You have LC-MS/MS spectral data (in MGF, mzXML, mzML, or mzData format) and corresponding genomic sequence data (raw FASTA nucleotide sequences or genome mining tool outputs like antiSMASH .final.gbk files), and you want to discover novel RiPPs or verify the presence of known RiPP compounds (e.g., lantibiotics, thiopeptides, linear azol(in)e-containing peptides) by matching spectra against computationally predicted post-translationally modified peptide structures derived from biosynthetic gene clusters.

## When NOT to use

- Your spectra are not centroided — MetaMiner requires centroided data; raw profile-mode spectra will produce incorrect or no matches.
- You lack corresponding genomic data or only have protein sequence databases — MetaMiner is a metabologenomic pipeline and requires nucleotide sequences to identify biosynthetic gene clusters and predict precursor peptides.
- You are working with non-peptidic natural products or small molecules — MetaMiner is specialized for RiPPs; use Dereplicator+ instead for broader metabolite identification.

## Inputs

- LC-MS/MS spectral data in centroided MGF, mzXML, mzML, or mzData format
- Raw nucleotide sequence file in FASTA format (.fasta)
- Optional: antiSMASH genome mining output (.final.gbk or .gbk file)

## Outputs

- significant_matches.tsv (tab-separated file with compound identifications)
- Identified RiPP structures with predicted core peptide sequences (FragmentSeq)
- Modified peptide sequences (ModifiedSeq) showing post-translational modifications
- Spectral network graphs (if matplotlib and networkx are installed) or plain text propagation results

## How to apply

Download and extract NPDtools 2.5.0 binaries for your platform (Linux or macOS), ensuring Python 2.6–3.3+ and the joblib library are available. Prepare input files: obtain your centroided spectra in MGF format (or convert via ProteoWizard's msconvert if in mzXML/mzML/mzData format) and your genomic sequence as a raw nucleotide FASTA file (preferred over antiSMASH outputs, which may fail to detect some RiPPs). Run MetaMiner with the command: `python metaminer.py <spectra_directory_or_files> -s <path_to_genome.fasta> -c <ripp_class> -o <output_directory>`, specifying the RiPP class (e.g., 'lantibiotic', 'thiopeptide', 'lanthipeptide') appropriate to your discovery target.

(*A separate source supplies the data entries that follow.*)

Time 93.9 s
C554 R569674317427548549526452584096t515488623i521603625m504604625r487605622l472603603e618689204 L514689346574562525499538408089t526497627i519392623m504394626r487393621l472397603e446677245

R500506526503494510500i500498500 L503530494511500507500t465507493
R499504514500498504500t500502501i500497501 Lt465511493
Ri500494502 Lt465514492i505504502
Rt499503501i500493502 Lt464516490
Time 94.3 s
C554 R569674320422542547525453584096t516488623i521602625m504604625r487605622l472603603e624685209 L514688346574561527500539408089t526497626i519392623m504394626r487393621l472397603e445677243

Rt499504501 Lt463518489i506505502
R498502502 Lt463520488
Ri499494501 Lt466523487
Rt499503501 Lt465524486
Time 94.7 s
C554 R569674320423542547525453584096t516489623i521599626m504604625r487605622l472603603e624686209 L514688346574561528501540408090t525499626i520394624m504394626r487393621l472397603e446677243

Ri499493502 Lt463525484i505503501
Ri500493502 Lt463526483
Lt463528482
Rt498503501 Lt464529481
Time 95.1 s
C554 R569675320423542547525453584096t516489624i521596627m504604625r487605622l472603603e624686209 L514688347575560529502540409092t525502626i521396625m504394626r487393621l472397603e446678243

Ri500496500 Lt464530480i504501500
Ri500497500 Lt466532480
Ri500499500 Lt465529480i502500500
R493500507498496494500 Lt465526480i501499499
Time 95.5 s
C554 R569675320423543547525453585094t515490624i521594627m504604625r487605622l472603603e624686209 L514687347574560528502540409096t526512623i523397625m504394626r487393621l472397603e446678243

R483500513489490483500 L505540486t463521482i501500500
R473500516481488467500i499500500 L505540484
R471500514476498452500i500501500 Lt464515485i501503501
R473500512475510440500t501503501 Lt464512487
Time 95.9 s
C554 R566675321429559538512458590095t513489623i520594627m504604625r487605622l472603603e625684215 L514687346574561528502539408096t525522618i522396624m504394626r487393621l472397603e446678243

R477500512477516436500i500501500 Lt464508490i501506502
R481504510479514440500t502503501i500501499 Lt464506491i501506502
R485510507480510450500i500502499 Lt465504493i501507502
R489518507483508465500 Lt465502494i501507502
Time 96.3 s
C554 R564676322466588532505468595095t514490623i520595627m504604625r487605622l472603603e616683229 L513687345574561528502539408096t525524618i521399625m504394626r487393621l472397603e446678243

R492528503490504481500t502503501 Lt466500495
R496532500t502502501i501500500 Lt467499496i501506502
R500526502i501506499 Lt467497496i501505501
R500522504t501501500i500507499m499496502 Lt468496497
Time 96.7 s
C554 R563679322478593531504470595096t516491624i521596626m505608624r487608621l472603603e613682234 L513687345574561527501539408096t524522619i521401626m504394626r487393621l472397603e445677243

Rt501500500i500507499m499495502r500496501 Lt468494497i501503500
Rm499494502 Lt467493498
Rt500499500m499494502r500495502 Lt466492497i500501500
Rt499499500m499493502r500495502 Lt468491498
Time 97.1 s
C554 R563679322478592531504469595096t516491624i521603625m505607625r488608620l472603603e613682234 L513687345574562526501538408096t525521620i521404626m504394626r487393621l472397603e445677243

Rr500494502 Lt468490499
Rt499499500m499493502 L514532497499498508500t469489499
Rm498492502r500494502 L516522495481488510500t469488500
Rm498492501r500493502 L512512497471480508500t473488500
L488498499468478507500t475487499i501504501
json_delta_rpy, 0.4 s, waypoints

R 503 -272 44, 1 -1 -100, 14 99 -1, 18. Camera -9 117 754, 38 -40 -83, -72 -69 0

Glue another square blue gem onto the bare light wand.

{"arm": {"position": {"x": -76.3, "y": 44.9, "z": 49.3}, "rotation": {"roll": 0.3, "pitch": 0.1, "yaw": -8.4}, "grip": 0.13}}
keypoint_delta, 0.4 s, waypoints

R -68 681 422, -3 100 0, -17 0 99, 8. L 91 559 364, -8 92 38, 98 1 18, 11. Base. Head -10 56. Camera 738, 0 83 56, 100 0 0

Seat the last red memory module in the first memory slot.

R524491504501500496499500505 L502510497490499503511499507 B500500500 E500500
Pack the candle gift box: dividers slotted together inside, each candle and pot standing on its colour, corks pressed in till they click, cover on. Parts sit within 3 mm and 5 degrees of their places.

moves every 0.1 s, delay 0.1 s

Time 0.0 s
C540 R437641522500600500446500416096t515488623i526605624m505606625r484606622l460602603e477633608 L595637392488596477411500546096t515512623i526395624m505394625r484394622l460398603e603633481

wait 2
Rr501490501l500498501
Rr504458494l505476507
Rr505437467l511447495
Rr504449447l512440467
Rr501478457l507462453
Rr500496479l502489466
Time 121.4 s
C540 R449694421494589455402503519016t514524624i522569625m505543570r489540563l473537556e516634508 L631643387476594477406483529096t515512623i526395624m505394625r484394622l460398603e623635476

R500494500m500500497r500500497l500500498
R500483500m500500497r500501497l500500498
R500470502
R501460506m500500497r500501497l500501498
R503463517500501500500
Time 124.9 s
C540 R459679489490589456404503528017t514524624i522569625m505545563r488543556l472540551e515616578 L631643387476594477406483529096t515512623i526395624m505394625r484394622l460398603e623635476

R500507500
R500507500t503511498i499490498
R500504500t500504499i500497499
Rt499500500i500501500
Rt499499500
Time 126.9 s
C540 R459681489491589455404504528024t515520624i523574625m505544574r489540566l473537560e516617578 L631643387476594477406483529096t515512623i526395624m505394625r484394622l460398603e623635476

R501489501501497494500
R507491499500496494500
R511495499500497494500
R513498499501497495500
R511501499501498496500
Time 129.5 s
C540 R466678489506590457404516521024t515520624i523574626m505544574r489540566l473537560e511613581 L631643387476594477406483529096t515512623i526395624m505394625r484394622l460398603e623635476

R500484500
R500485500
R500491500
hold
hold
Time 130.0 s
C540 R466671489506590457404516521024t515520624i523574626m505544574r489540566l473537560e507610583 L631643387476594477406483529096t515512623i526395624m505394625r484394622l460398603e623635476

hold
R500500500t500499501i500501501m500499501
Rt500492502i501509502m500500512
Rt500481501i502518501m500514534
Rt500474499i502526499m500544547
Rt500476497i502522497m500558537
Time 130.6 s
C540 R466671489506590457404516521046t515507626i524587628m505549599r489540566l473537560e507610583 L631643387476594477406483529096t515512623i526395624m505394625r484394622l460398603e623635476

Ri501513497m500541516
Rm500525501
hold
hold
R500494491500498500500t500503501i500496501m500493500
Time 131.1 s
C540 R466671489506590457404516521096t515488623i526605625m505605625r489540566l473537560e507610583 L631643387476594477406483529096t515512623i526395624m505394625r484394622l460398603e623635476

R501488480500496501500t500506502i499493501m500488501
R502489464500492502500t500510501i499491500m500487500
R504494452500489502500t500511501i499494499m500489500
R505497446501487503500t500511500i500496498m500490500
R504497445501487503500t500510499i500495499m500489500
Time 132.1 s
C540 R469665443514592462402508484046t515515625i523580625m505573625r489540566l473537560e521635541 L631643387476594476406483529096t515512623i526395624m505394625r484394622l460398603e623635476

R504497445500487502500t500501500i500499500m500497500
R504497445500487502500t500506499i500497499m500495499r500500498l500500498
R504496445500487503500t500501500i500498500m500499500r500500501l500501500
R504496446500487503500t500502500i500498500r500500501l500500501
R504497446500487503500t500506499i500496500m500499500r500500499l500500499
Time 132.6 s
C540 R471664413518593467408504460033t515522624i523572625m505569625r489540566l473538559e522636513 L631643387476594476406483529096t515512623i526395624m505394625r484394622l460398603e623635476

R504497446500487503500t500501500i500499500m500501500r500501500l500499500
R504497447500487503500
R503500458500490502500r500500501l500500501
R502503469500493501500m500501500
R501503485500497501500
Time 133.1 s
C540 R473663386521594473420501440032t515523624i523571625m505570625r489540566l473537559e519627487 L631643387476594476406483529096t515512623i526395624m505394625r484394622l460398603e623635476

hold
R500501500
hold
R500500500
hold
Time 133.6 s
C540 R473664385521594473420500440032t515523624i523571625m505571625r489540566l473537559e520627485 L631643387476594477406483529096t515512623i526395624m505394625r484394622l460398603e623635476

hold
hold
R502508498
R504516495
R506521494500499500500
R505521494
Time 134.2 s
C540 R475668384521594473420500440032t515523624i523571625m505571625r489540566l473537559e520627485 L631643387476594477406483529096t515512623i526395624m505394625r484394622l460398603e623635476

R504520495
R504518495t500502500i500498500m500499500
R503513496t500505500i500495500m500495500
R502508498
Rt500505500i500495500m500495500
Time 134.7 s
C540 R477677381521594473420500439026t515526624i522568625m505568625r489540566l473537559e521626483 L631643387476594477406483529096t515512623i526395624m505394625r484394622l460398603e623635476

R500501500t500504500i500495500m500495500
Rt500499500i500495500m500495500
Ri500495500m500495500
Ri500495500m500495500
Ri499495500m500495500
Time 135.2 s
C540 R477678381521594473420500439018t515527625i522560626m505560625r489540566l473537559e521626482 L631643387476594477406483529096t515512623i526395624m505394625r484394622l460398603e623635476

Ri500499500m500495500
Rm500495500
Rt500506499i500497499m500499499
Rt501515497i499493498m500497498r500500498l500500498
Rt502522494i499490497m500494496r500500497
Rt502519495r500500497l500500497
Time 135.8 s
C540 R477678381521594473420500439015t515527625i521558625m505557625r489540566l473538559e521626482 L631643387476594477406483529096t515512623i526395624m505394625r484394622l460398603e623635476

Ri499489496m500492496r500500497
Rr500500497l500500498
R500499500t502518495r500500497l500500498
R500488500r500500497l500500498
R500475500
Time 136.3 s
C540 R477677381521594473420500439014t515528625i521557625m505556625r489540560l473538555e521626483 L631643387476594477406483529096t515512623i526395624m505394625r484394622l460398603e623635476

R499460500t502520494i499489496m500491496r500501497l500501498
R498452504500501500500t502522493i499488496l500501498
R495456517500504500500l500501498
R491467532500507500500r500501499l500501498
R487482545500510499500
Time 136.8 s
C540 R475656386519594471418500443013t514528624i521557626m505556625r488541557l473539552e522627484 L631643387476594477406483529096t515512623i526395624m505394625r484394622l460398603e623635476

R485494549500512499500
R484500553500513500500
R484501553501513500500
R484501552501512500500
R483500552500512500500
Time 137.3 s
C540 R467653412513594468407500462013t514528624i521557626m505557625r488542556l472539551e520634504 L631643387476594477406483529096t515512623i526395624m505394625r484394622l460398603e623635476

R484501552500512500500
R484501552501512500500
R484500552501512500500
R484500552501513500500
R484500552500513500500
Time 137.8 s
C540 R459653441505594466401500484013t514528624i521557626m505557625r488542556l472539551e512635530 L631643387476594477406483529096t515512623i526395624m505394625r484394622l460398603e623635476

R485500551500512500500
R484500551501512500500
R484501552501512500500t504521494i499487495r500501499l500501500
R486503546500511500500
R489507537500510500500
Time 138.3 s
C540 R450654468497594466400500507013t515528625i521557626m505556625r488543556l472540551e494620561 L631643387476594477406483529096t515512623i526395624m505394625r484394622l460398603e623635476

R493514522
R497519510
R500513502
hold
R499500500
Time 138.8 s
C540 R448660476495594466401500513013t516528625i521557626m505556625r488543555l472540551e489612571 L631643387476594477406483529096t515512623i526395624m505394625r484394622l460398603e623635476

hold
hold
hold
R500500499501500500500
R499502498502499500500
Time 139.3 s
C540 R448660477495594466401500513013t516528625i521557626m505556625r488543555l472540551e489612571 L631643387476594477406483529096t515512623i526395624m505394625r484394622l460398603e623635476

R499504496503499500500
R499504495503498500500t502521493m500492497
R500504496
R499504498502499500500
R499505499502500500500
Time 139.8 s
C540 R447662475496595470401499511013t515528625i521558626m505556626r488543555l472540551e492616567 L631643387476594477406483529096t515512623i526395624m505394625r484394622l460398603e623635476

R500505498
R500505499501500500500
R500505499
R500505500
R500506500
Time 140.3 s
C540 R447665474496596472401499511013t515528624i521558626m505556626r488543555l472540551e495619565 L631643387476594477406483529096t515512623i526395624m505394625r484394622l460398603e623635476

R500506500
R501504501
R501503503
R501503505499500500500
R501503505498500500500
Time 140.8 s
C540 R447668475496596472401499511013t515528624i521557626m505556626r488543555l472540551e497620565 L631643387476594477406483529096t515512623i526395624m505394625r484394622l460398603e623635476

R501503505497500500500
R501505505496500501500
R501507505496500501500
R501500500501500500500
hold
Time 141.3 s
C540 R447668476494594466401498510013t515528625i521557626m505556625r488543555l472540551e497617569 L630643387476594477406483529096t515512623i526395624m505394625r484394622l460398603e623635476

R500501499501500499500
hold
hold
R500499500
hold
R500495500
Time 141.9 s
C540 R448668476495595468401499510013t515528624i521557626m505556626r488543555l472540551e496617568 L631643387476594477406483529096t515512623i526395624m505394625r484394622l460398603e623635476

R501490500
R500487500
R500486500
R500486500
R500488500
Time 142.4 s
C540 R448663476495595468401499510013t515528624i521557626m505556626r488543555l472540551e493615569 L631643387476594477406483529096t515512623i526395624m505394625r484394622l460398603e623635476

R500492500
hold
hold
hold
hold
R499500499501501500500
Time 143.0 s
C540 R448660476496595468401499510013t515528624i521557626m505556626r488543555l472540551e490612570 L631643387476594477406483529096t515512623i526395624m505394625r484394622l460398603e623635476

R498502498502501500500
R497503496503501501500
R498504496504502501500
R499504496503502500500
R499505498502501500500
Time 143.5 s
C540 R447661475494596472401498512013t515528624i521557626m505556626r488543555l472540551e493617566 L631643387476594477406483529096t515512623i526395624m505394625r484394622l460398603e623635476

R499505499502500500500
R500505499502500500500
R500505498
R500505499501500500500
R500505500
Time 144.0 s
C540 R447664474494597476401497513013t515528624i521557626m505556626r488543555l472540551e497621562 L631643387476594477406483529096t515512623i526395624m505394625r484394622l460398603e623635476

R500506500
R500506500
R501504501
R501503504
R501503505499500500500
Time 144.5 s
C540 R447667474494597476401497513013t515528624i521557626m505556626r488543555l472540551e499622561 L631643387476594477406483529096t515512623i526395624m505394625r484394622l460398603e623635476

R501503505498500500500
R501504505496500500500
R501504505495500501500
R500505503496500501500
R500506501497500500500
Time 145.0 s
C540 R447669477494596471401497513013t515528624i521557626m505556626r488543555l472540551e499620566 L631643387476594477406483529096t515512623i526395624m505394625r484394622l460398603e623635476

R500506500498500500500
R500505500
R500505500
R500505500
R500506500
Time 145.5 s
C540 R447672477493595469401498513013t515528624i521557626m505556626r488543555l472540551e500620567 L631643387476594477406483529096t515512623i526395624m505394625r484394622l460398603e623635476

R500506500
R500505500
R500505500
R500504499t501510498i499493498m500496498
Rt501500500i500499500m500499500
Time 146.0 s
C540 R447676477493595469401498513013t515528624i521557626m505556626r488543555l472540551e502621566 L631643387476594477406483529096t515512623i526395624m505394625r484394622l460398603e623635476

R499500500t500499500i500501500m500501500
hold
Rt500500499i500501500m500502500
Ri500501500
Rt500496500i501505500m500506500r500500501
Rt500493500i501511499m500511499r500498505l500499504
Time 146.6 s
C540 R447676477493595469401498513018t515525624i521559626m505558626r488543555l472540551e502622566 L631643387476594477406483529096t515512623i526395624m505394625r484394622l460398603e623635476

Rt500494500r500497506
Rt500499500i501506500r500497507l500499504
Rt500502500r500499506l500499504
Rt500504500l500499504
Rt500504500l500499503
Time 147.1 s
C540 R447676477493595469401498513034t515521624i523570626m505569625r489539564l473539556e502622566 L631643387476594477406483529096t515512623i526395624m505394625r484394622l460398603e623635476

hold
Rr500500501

Parse the tab-separated output file (significant_matches.tsv) to extract compound identifications, verifying the presence of your target RiPP by matching the FragmentSeq column against the expected core peptide sequence and confirming ModifiedSeq shows expected post-translational modifications (e.g., dehydrobutyrine/dehydroalanine mass shifts for lantibiotics).

## Related tools

- **MetaMiner** (Core metabologenomic pipeline that integrates tandem mass spectra and genomic data to identify RiPPs; constructs predicted RiPP structure databases from identified biosynthetic gene clusters and matches experimental spectra against them) — https://github.com/mohimanilab/MetaMiner
- **Dereplicator** (Matches tandem mass spectra against constructed post-translationally modified RiPP structure database within the MetaMiner workflow) — https://github.com/ablab/npdtools
- **antiSMASH** (Optional genome mining tool whose output (.final.gbk or .gbk files) can be used as alternative input to raw FASTA sequences, though raw nucleotide FASTA is preferred for lantibiotic discovery)
- **SPAdes** (Assembles raw DNA short reads (.fastq or .fastq.gz) into nucleotide contigs that can then be used as input to MetaMiner)
- **ProteoWizard** (Provides msconvert utility to convert spectra from mzXML, mzML, mzData formats to MGF for MetaMiner compatibility)
- **NPDtools 2.5.0** (Toolkit containing MetaMiner and all supporting binaries and libraries for RiPP identification) — https://github.com/ablab/npdtools

## Examples

```
python metaminer.py test_data/metaminer/msms/ -s test_data/metaminer/fasta/ -c lantibiotic -o metaminer_outdir
```

## Evaluation signals

- Presence of significant_matches.tsv output file with non-empty results rows containing target RiPP identifications
- FragmentSeq column matches the expected core peptide sequence (e.g., 'TGSQVSLLVCEYSSLSVVLCTP' for AmfS lantibiotic)
- ModifiedSeq shows expected post-translational modification mass shifts (e.g., T-18 and S-18 shifts for dehydrobutyrine and dehydroalanine in lantibiotics)
- Match score or significance metric in output meets or exceeds default threshold (verify against significant_matches.tsv header documentation)
- Spectra can be traced back to genomic locations via biosynthetic gene cluster annotations in output

## Limitations

- MetaMiner fails to detect some RiPPs (e.g., AmfS) when using antiSMASH genome mining tool outputs (.final.gbk files) as input; raw nucleotide FASTA sequences are required for reliable lantibiotic discovery.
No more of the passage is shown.